LONDRES — Durante más de una década, Flavius Tudor ha compartido con su madre, que vive en Rumania, el dinero que ha ganado en el Reino Unido y le ha enviado de manera periódica la suma que le permitía comprar sus medicamentos.
El mes pasado, el flujo se revirtió. Su madre de 82 años le envió dinero para que pudiera pagar sus cuentas.
Cuando le subió la fiebre y le dio una tos persistente en medio de la pandemia de coronavirus, Tudor, de 52 años, ya no pudo ingresar al asilo de ancianos donde trabajaba como cuidador. Así que su madre usó su pensión, obtenida gracias a toda una vida como bibliotecaria en uno de los países más pobres de Europa, y le envió dinero a su hijo que radica en uno de los países más ricos del mundo.
“Son épocas muy difíciles”, comentó. “Estoy perdido”.
En todo el mundo, la pandemia ha puesto en riesgo una arteria vital de financiamiento que sustenta a cientos de millones de familias: las remesas que los trabajadores migrantes que laboran en países ricos envían a sus países de origen. Como el coronavirus paralizó las economías y ha originado desempleo, las personas que estaban acostumbradas a cuidar a sus familiares que permanecen en sus países han perdido sus ingresos, lo que las ha obligado a depender de quienes han dependido de ellos.

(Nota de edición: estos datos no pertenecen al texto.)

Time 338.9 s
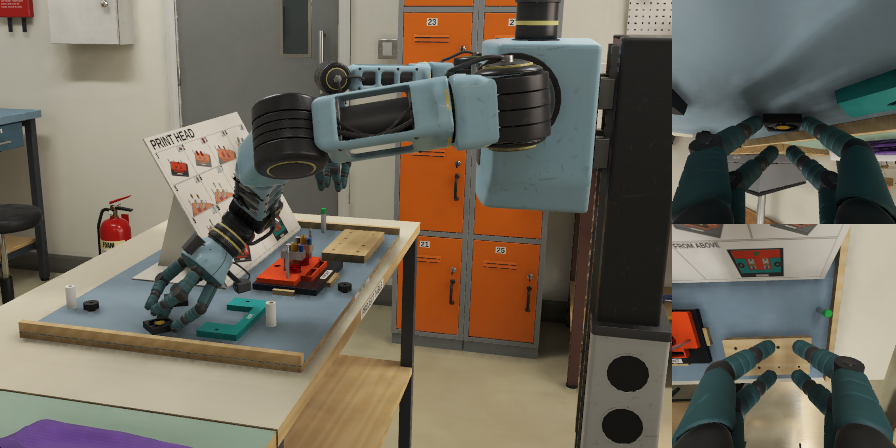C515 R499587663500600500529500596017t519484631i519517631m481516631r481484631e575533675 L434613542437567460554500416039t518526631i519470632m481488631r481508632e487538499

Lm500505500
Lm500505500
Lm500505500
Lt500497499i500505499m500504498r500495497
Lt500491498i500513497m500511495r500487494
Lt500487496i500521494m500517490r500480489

Según el Banco Mundial, el año pasado, los trabajadores migrantes enviaron a sus países una suma histórica de 554.000 millones de dólares, más del triple que la cantidad de ayuda para el desarrollo otorgada por los países ricos. Pero es probable que esas remesas se reduzcan a una quinta parte este año, lo que representa la contracción más importante de la historia.
La caída augura una catástrofe y aumenta la posibilidad de que la pandemia genere el primer incremento de la pobreza a nivel global desde la crisis financiera de Asia en 1998. Se cree que, aproximadamente, de 40 a 60 millones de personas caigan en pobreza extrema este año, lo que el Banco Mundial define como vivir con 1,90 dólares o menos al día.

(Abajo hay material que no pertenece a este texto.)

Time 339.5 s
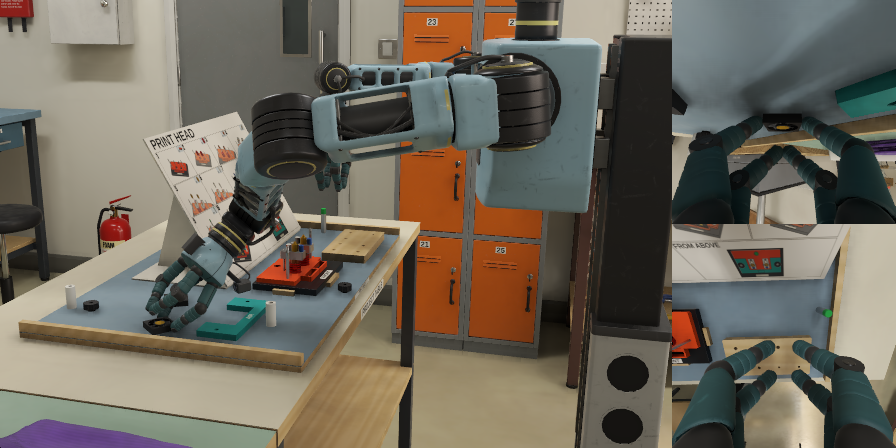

La disminución de las remesas es tanto un resultado de la crisis que abruma al mundo como un presagio de otros problemas que se avecinan. Con base en el poder adquisitivo, los países en desarrollo representan el 60 por ciento de la economía mundial, según el Fondo Monetario Internacional. Un menor gasto en los países más pobres se traduce en menos crecimiento económico para el mundo.
Al igual que la pandemia que la ha provocado, la disminución de las remesas es global. Se espera que Europa y Asia Central sufran una caída de casi el 28 por ciento en las retribuciones que se envían desde otros países, mientras que en la África subsahariana se contempla una caída del 23 por ciento. Parece que Asia del sur se prepara para un descenso del 22 por ciento, mientras que Medio Oriente, el norte de África, Latinoamérica y el Caribe podrían asumir una reducción de más del 19 por ciento.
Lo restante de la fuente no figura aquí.